Après Nissan, Renault pourrait-il bientôt prendre les rênes de General Motors, le premier constructeur mondial d'automobiles? C'est en tout cas les vœux de l'un des principaux actionnaires du géant de Detroit. Renault ne dit pas non.

«Nous croyons que la participation dans une alliance ou partenariat global avec Renault et Nissan pourrait permettre à General Motors de réaliser des synergies substantielles et des réductions de coûts. Cela bénéficierait nettement à la société et à la valeur actionnariale.» Dans une lettre adressée au directeur général de General Motors, Rick Wagoner, et remise au gendarme des Bourses américaines (SEC), la société financière Tracinda exhorte General Motors à se rapprocher de son homologue franco-nippon. Renault est le premier actionnaire de Nissan avec 44% du capital.

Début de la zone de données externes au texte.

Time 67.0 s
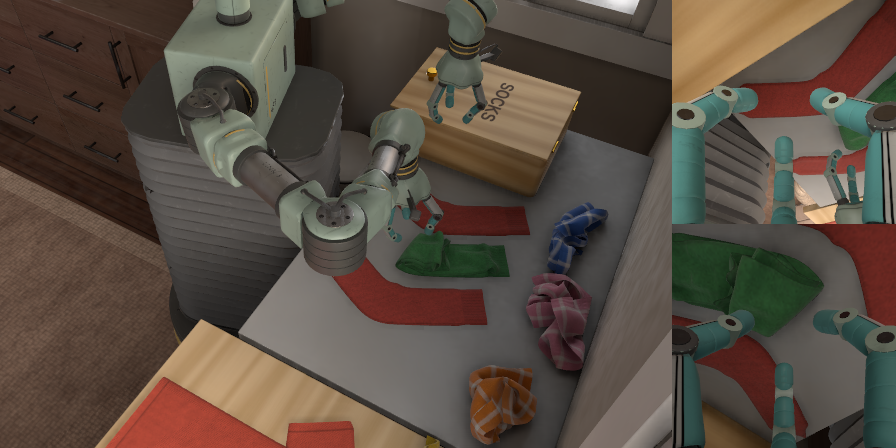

Tracinda est dirigée par Kirk Kerkorian, le milliardaire californien qui détient 10% de General Motors et entend faire pression sur sa direction pour sortir le groupe de l'ornière.

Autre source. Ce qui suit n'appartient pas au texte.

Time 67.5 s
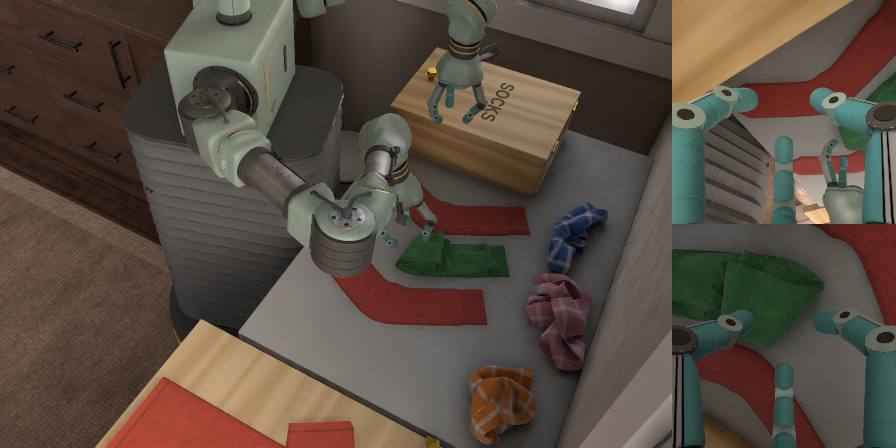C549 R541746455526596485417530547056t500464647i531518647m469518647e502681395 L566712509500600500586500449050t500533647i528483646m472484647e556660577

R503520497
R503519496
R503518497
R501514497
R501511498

Dans sa missive, Tracinda dit avoir la sensation que Renault et Nissan sont «réceptifs» à l'idée de se rapprocher de General Motors et d'en détenir une part «minoritaire» mais «significative». L'action General Motors a bondi de 10,2% à l'ouverture du marché à New York.

General Motors, toutefois, affirme n'avoir «reçu aucune offre ni proposition de Renault/Nissan concernant le fait de participer à une alliance», comme le suggèrent des documents déposés officiellement vendredi par l'actionnaire Tracinda au gendarme de la Bourse américaine (SEC), a indiqué General Motos dans un communiqué, selon l'AFP. «La requête de Tracinda va être prise en considération par le conseil d'administration de General Motors. A ce stade, nous n'avons pas de commentaires supplémentaires à faire», a ajouté le constructeur américain.

10 milliards de pertes

De son côté, Renault, qui pèse 24 milliards d'euros en Bourse, presque le double de General Motors, se dit prêt à «étudier» une alliance en jugeant nécessaire que la direction générale de l'américain et son conseil d'administration «apportent leur plein soutien à ce projet».

En octobre, Renault avait formellement démenti des informations du magazine français Challenges, selon lesquelles Carlos Ghosn, le patron de Renault, étudierait une alliance avec l'un des géants américains GM ou Ford via un échange d'actions.

General Motors a essuyé une perte de 10,6 milliards de dollars en 2005. L'entreprise, qui continue de perdre des parts de marché aux Etats-Unis, est pénalisée par le coût élevé de sa main-d'œuvre et d'importants engagements vis-à-vis de ses anciens salariés partis à la retraite. Le créneau des gros véhicules à quatre roues motrices sur lequel il dégage ses meilleures marges souffre du prix élevé des carburants. L'entreprise a pris des mesures drastiques pour se redresser, en particulier la suppression de 30000 postes de travail et la fermeture de 12 usines.